An increasing demand for cell-based diabetes therapy could be met through xenotransplantation of adult porcine islets. Use of islet xenotranplantation on a large scale would require rigorous safety and quality control measures to maximize transplant success. Development of molecular tools to monitor porcine islet cellular responses to ischemic, osmotic, mechanical and oxidative stresses during islet cell processing and post-isolation culturing would aid the rational design of cytoprotective strategies aimed at improving transplant outcomes. In addition, gene expression signatures informative for islet quality could serve as an adjunct to physiological testing to establish the suitability of islet products for transplantation.
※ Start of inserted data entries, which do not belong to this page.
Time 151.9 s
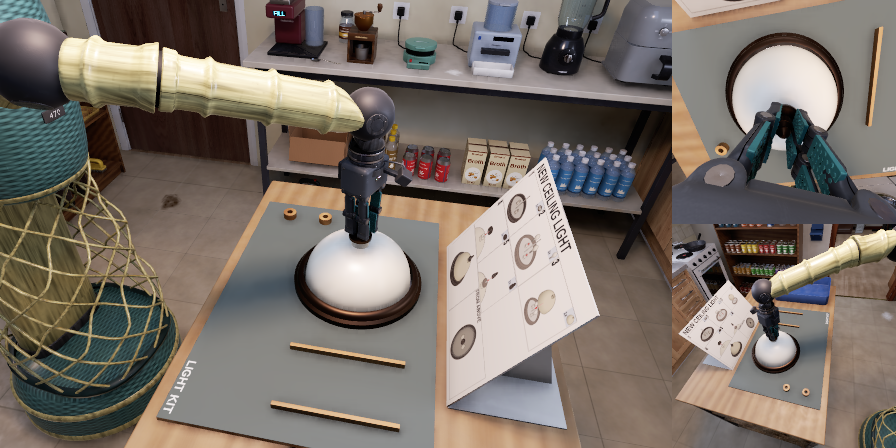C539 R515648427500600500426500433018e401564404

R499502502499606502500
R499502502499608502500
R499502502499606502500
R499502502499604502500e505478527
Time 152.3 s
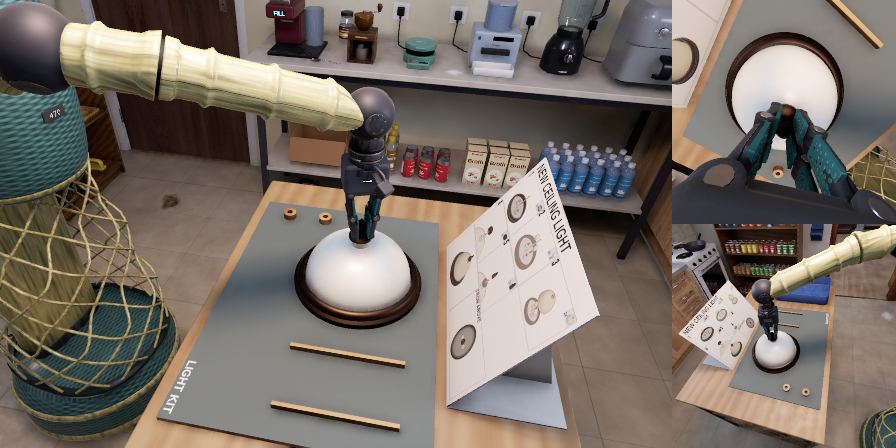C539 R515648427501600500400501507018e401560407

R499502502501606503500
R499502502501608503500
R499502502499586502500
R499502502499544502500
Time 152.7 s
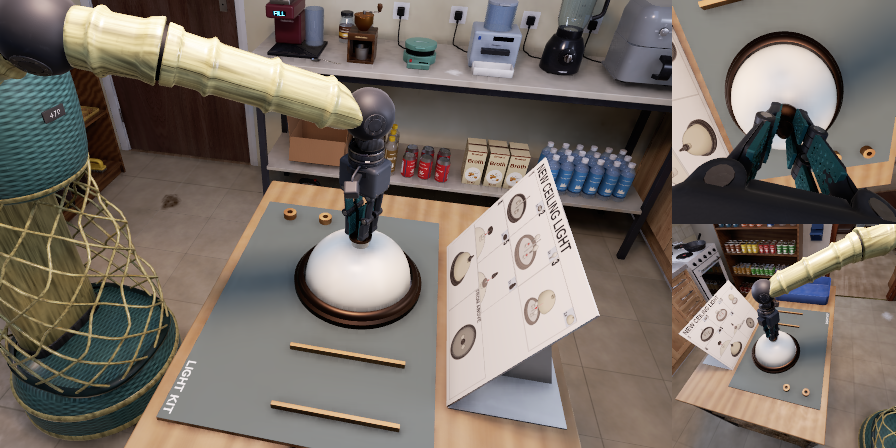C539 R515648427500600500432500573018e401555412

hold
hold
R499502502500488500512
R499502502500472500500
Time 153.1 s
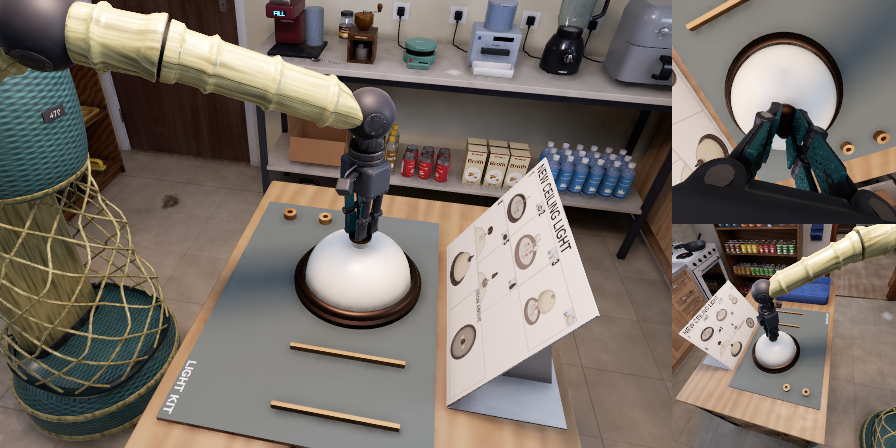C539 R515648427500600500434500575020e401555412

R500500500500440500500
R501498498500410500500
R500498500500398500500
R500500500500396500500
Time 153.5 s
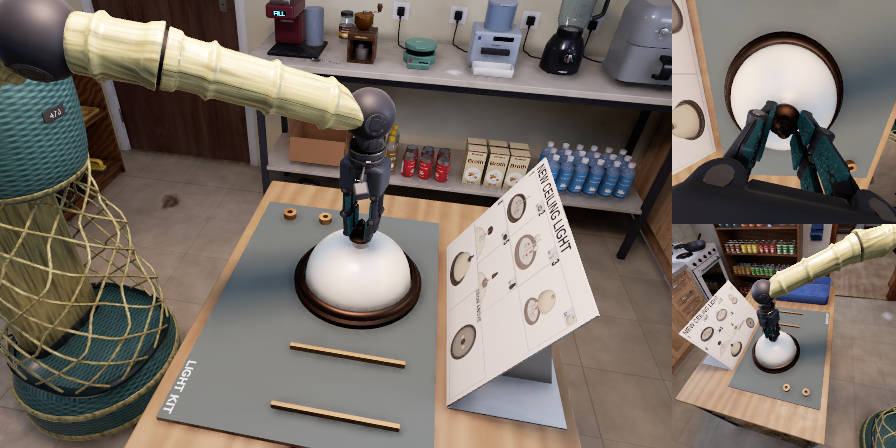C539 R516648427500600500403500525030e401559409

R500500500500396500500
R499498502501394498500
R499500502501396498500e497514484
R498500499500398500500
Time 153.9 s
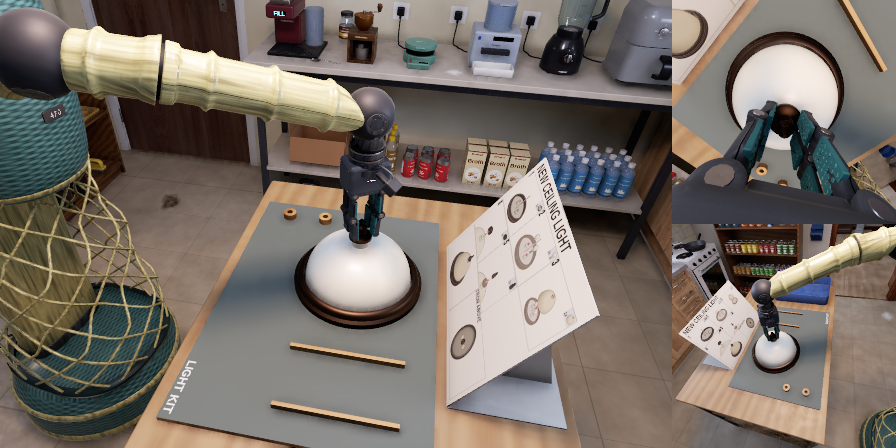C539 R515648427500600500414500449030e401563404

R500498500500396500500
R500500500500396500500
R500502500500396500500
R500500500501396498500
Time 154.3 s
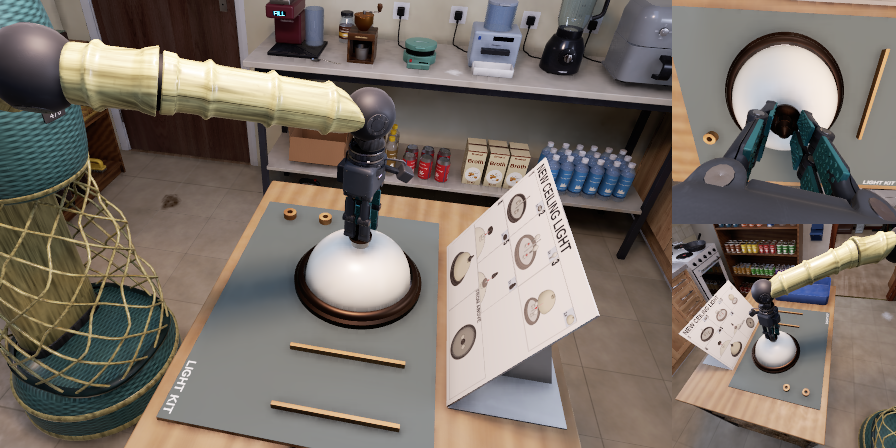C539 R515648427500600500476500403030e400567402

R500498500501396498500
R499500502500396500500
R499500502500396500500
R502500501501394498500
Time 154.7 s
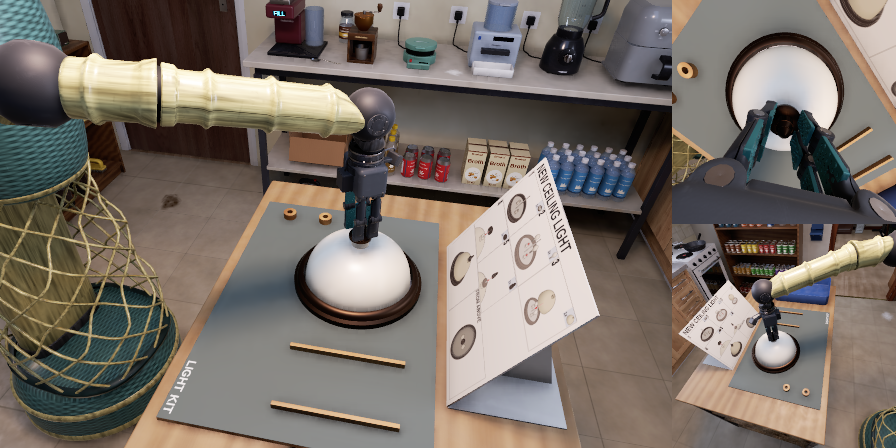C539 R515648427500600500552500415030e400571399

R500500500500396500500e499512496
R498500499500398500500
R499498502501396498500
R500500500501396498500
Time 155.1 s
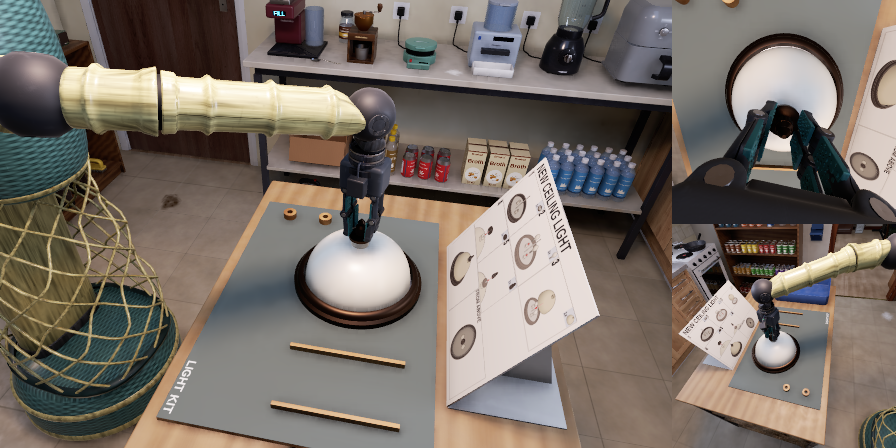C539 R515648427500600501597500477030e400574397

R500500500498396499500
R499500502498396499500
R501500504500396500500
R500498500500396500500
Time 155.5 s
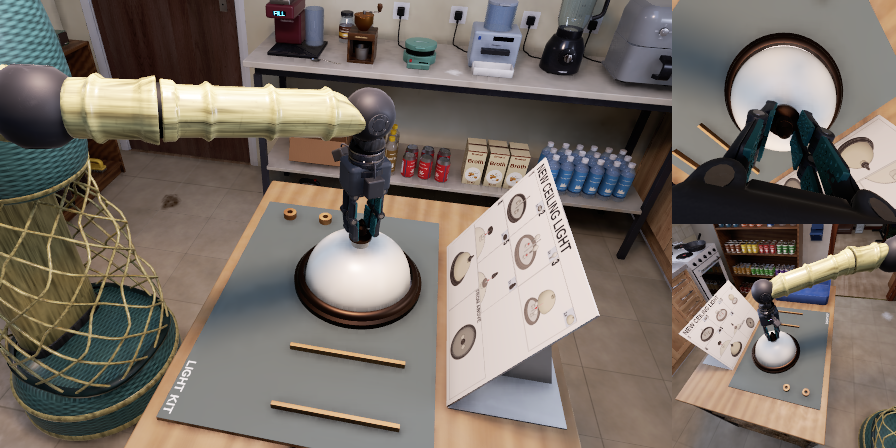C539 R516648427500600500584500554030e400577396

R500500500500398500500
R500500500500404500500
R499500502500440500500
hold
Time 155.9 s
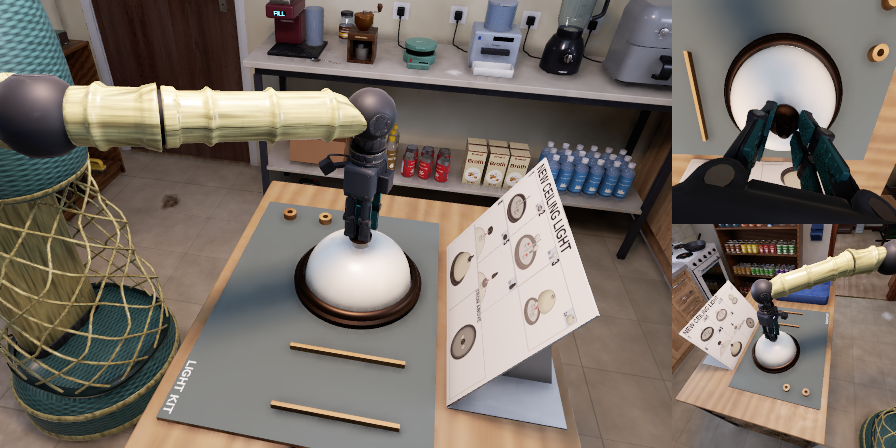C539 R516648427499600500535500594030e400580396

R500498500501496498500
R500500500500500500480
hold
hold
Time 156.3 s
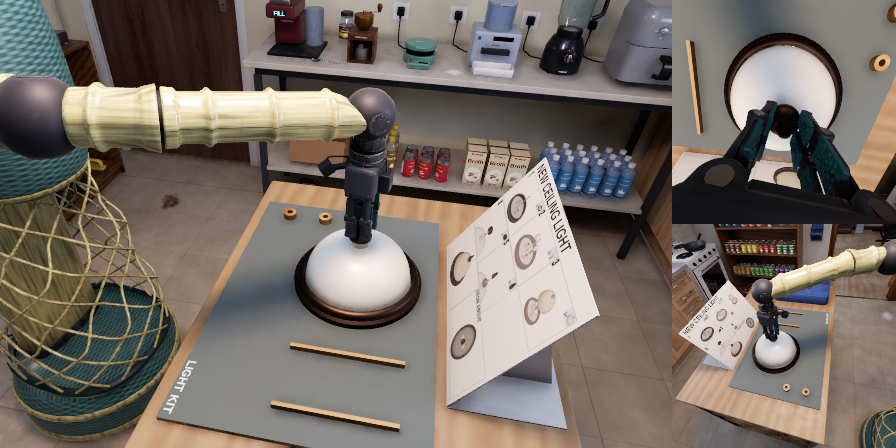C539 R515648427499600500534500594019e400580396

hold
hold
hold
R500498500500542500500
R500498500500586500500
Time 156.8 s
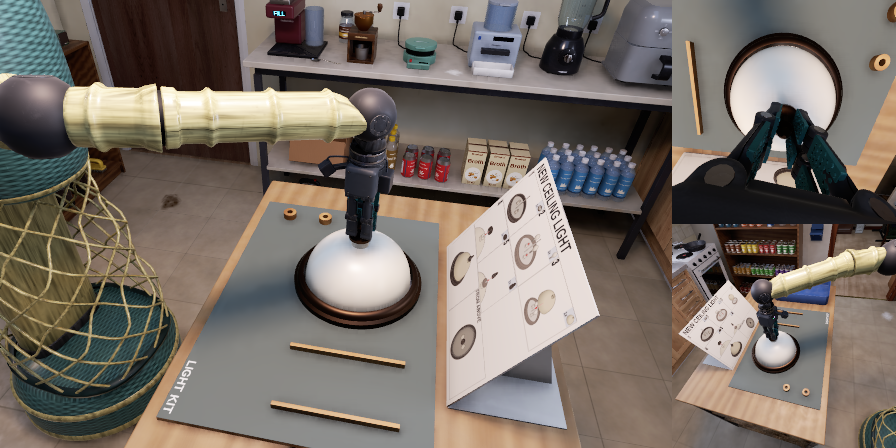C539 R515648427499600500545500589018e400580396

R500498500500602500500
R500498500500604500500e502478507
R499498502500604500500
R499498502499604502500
Experiment Overall Design: Nine adult Landrace sows were sacrificed, the pancreases were dissected, and islet cells isolated as previously described. Islet preparation purity was assessed by light microscopy after staining with diphenylthiocarbazone and ranged between 90-95% for the preparations used. Profiles of islet cells cultured under standard conditions were compared to islet cells cultured under stress conditions with elevated glucose (16.7 mM) or addition of inflammatory cytokines (IL-1beta, TNF-alpha, and IFN-gamma), or both, for 48 hours.

Identify molecular markers of physiological and immunological stress in porcine islets in anticipation of their use in xenotransplantation.

Porcine islets were cultured under stress conditions of elevated glucose, inflammatory cytokine addition (IL-1beta, TNF-alpha, IFN-gamma), or both for 48 hours and gene expression changes monitored by microarray spotted with the Pig_Array_Ready Oligo set and quantitative RT-PCR.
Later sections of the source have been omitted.